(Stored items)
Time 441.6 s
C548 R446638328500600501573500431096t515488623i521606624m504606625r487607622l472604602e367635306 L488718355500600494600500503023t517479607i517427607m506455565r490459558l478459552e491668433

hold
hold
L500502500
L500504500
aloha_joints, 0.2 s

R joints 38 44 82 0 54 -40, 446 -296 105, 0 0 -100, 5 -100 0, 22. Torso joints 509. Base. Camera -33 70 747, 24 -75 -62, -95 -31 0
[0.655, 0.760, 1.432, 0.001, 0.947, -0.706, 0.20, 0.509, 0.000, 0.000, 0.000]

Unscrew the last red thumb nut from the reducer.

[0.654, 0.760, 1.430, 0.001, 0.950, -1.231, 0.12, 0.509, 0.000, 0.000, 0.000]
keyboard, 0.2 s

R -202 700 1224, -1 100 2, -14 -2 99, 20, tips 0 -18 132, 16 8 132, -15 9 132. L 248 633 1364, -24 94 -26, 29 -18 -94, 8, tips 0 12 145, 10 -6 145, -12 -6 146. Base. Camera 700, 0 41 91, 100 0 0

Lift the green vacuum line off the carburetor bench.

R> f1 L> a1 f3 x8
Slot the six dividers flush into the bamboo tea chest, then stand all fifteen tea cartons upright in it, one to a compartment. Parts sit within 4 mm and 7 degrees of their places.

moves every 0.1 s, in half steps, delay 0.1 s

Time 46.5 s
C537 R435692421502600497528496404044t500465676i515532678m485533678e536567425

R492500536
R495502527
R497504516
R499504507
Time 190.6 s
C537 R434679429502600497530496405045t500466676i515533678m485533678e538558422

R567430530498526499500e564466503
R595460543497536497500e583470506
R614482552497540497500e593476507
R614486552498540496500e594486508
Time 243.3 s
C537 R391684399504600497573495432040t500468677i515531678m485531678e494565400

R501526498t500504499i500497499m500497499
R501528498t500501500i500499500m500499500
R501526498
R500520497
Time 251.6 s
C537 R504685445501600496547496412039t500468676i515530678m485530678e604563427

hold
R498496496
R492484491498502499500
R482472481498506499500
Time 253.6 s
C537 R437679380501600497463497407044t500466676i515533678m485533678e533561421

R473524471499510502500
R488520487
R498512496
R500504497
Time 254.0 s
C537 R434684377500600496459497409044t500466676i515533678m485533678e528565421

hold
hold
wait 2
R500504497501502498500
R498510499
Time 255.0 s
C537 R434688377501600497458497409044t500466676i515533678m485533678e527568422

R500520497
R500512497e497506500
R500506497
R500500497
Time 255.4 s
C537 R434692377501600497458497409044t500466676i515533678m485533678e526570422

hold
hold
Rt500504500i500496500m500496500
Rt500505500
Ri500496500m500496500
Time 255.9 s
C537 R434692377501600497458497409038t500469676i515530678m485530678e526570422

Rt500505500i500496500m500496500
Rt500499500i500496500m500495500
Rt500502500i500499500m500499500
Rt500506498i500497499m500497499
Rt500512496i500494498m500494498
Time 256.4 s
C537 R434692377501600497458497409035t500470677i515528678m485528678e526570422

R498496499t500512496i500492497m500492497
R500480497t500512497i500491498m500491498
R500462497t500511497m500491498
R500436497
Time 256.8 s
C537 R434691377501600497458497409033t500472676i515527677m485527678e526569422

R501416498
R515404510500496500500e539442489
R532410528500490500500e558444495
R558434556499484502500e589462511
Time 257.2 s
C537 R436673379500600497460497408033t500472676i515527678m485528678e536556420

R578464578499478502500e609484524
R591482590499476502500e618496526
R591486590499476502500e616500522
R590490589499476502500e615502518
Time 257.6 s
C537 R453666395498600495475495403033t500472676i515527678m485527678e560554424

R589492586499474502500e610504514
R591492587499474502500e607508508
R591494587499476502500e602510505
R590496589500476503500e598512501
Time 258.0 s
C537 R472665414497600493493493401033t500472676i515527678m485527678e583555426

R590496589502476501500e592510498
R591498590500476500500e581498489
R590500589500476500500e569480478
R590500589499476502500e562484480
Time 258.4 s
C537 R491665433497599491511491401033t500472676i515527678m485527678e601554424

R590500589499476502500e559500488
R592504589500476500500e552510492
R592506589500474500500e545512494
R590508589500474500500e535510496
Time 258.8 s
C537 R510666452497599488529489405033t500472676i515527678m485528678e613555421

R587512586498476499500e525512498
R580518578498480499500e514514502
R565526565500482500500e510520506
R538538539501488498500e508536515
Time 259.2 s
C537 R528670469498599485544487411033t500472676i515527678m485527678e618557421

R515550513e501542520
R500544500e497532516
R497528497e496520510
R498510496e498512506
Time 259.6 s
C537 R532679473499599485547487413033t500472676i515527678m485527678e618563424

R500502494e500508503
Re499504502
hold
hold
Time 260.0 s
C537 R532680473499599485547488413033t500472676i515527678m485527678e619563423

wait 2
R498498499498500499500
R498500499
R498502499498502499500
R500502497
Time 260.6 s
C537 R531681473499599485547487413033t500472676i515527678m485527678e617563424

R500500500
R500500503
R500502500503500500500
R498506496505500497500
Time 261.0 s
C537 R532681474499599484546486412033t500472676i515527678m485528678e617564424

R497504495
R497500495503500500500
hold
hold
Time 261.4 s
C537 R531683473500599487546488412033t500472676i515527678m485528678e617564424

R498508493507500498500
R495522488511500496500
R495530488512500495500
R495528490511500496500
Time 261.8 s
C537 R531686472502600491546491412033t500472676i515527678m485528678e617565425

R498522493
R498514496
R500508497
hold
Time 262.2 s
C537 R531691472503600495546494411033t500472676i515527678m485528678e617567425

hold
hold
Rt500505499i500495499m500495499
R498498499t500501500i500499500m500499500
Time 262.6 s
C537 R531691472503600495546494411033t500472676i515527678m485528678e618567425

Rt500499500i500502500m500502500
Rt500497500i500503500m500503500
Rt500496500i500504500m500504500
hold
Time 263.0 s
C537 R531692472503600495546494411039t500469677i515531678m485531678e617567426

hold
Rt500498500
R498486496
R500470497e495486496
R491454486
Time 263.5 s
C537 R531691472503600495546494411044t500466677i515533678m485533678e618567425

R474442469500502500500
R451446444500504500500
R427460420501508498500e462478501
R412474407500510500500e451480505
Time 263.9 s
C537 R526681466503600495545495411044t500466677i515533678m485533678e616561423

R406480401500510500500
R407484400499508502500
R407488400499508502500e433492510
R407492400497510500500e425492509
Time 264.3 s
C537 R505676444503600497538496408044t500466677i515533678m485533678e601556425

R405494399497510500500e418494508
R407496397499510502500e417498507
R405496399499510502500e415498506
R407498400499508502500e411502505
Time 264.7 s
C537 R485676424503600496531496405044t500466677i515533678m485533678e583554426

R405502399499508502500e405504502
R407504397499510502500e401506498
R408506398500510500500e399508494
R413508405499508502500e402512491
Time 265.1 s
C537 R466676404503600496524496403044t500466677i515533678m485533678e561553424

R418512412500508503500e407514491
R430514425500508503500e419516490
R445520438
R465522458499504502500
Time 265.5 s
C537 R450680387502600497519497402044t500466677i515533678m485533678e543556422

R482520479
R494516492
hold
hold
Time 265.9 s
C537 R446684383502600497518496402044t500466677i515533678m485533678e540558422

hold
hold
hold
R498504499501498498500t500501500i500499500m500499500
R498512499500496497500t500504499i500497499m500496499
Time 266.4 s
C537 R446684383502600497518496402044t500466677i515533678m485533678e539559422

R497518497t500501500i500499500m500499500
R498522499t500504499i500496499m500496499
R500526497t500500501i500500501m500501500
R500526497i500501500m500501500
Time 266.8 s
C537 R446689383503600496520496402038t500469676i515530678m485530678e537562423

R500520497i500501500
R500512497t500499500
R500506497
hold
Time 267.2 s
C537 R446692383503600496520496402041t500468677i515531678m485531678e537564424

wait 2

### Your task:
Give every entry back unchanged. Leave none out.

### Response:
Time 441.6 s
C548 R446638328500600501573500431096t515488623i521606624m504606625r487607622l472604602e367635306 L488718355500600494600500503023t517479607i517427607m506455565r490459558l478459552e491668433

hold
hold
L500502500
L500504500
aloha_joints, 0.2 s

R joints 38 44 82 0 54 -40, 446 -296 105, 0 0 -100, 5 -100 0, 22. Torso joints 509. Base. Camera -33 70 747, 24 -75 -62, -95 -31 0
[0.655, 0.760, 1.432, 0.001, 0.947, -0.706, 0.20, 0.509, 0.000, 0.000, 0.000]

Unscrew the last red thumb nut from the reducer.

[0.654, 0.760, 1.430, 0.001, 0.950, -1.231, 0.12, 0.509, 0.000, 0.000, 0.000]
keyboard, 0.2 s

R -202 700 1224, -1 100 2, -14 -2 99, 20, tips 0 -18 132, 16 8 132, -15 9 132. L 248 633 1364, -24 94 -26, 29 -18 -94, 8, tips 0 12 145, 10 -6 145, -12 -6 146. Base. Camera 700, 0 41 91, 100 0 0

Lift the green vacuum line off the carburetor bench.

R> f1 L> a1 f3 x8
Slot the six dividers flush into the bamboo tea chest, then stand all fifteen tea cartons upright in it, one to a compartment. Parts sit within 4 mm and 7 degrees of their places.

moves every 0.1 s, in half steps, delay 0.1 s

Time 46.5 s
C537 R435692421502600497528496404044t500465676i515532678m485533678e536567425

R492500536
R495502527
R497504516
R499504507
Time 190.6 s
C537 R434679429502600497530496405045t500466676i515533678m485533678e538558422

R567430530498526499500e564466503
R595460543497536497500e583470506
R614482552497540497500e593476507
R614486552498540496500e594486508
Time 243.3 s
C537 R391684399504600497573495432040t500468677i515531678m485531678e494565400

R501526498t500504499i500497499m500497499
R501528498t500501500i500499500m500499500
R501526498
R500520497
Time 251.6 s
C537 R504685445501600496547496412039t500468676i515530678m485530678e604563427

hold
R498496496
R492484491498502499500
R482472481498506499500
Time 253.6 s
C537 R437679380501600497463497407044t500466676i515533678m485533678e533561421

R473524471499510502500
R488520487
R498512496
R500504497
Time 254.0 s
C537 R434684377500600496459497409044t500466676i515533678m485533678e528565421

hold
hold
wait 2
R500504497501502498500
R498510499
Time 255.0 s
C537 R434688377501600497458497409044t500466676i515533678m485533678e527568422

R500520497
R500512497e497506500
R500506497
R500500497
Time 255.4 s
C537 R434692377501600497458497409044t500466676i515533678m485533678e526570422

hold
hold
Rt500504500i500496500m500496500
Rt500505500
Ri500496500m500496500
Time 255.9 s
C537 R434692377501600497458497409038t500469676i515530678m485530678e526570422

Rt500505500i500496500m500496500
Rt500499500i500496500m500495500
Rt500502500i500499500m500499500
Rt500506498i500497499m500497499
Rt500512496i500494498m500494498
Time 256.4 s
C537 R434692377501600497458497409035t500470677i515528678m485528678e526570422

R498496499t500512496i500492497m500492497
R500480497t500512497i500491498m500491498
R500462497t500511497m500491498
R500436497
Time 256.8 s
C537 R434691377501600497458497409033t500472676i515527677m485527678e526569422

R501416498
R515404510500496500500e539442489
R532410528500490500500e558444495
R558434556499484502500e589462511
Time 257.2 s
C537 R436673379500600497460497408033t500472676i515527678m485528678e536556420

R578464578499478502500e609484524
R591482590499476502500e618496526
R591486590499476502500e616500522
R590490589499476502500e615502518
Time 257.6 s
C537 R453666395498600495475495403033t500472676i515527678m485527678e560554424

R589492586499474502500e610504514
R591492587499474502500e607508508
R591494587499476502500e602510505
R590496589500476503500e598512501
Time 258.0 s
C537 R472665414497600493493493401033t500472676i515527678m485527678e583555426

R590496589502476501500e592510498
R591498590500476500500e581498489
R590500589500476500500e569480478
R590500589499476502500e562484480
Time 258.4 s
C537 R491665433497599491511491401033t500472676i515527678m485527678e601554424

R590500589499476502500e559500488
R592504589500476500500e552510492
R592506589500474500500e545512494
R590508589500474500500e535510496
Time 258.8 s
C537 R510666452497599488529489405033t500472676i515527678m485528678e613555421

R587512586498476499500e525512498
R580518578498480499500e514514502
R565526565500482500500e510520506
R538538539501488498500e508536515
Time 259.2 s
C537 R528670469498599485544487411033t500472676i515527678m485527678e618557421

R515550513e501542520
R500544500e497532516
R497528497e496520510
R498510496e498512506
Time 259.6 s
C537 R532679473499599485547487413033t500472676i515527678m485527678e618563424

R500502494e500508503
Re499504502
hold
hold
Time 260.0 s
C537 R532680473499599485547488413033t500472676i515527678m485527678e619563423

wait 2
R498498499498500499500
R498500499
R498502499498502499500
R500502497
Time 260.6 s
C537 R531681473499599485547487413033t500472676i515527678m485527678e617563424

R500500500
R500500503
R500502500503500500500
R498506496505500497500
Time 261.0 s
C537 R532681474499599484546486412033t500472676i515527678m485528678e617564424

R497504495
R497500495503500500500
hold
hold
Time 261.4 s
C537 R531683473500599487546488412033t500472676i515527678m485528678e617564424

R498508493507500498500
R495522488511500496500
R495530488512500495500
R495528490511500496500
Time 261.8 s
C537 R531686472502600491546491412033t500472676i515527678m485528678e617565425

R498522493
R498514496
R500508497
hold
Time 262.2 s
C537 R531691472503600495546494411033t500472676i515527678m485528678e617567425

hold
hold
Rt500505499i500495499m500495499
R498498499t500501500i500499500m500499500
Time 262.6 s
C537 R531691472503600495546494411033t500472676i515527678m485528678e618567425

Rt500499500i500502500m500502500
Rt500497500i500503500m500503500
Rt500496500i500504500m500504500
hold
Time 263.0 s
C537 R531692472503600495546494411039t500469677i515531678m485531678e617567426

hold
Rt500498500
R498486496
R500470497e495486496
R491454486
Time 263.5 s
C537 R531691472503600495546494411044t500466677i515533678m485533678e618567425

R474442469500502500500
R451446444500504500500
R427460420501508498500e462478501
R412474407500510500500e451480505
Time 263.9 s
C537 R526681466503600495545495411044t500466677i515533678m485533678e616561423

R406480401500510500500
R407484400499508502500
R407488400499508502500e433492510
R407492400497510500500e425492509
Time 264.3 s
C537 R505676444503600497538496408044t500466677i515533678m485533678e601556425

R405494399497510500500e418494508
R407496397499510502500e417498507
R405496399499510502500e415498506
R407498400499508502500e411502505
Time 264.7 s
C537 R485676424503600496531496405044t500466677i515533678m485533678e583554426

R405502399499508502500e405504502
R407504397499510502500e401506498
R408506398500510500500e399508494
R413508405499508502500e402512491
Time 265.1 s
C537 R466676404503600496524496403044t500466677i515533678m485533678e561553424

R418512412500508503500e407514491
R430514425500508503500e419516490
R445520438
R465522458499504502500
Time 265.5 s
C537 R450680387502600497519497402044t500466677i515533678m485533678e543556422

R482520479
R494516492
hold
hold
Time 265.9 s
C537 R446684383502600497518496402044t500466677i515533678m485533678e540558422

hold
hold
hold
R498504499501498498500t500501500i500499500m500499500
R498512499500496497500t500504499i500497499m500496499
Time 266.4 s
C537 R446684383502600497518496402044t500466677i515533678m485533678e539559422

R497518497t500501500i500499500m500499500
R498522499t500504499i500496499m500496499
R500526497t500500501i500500501m500501500
R500526497i500501500m500501500
Time 266.8 s
C537 R446689383503600496520496402038t500469676i515530678m485530678e537562423

R500520497i500501500
R500512497t500499500
R500506497
hold
Time 267.2 s
C537 R446692383503600496520496402041t500468677i515531678m485531678e537564424

wait 2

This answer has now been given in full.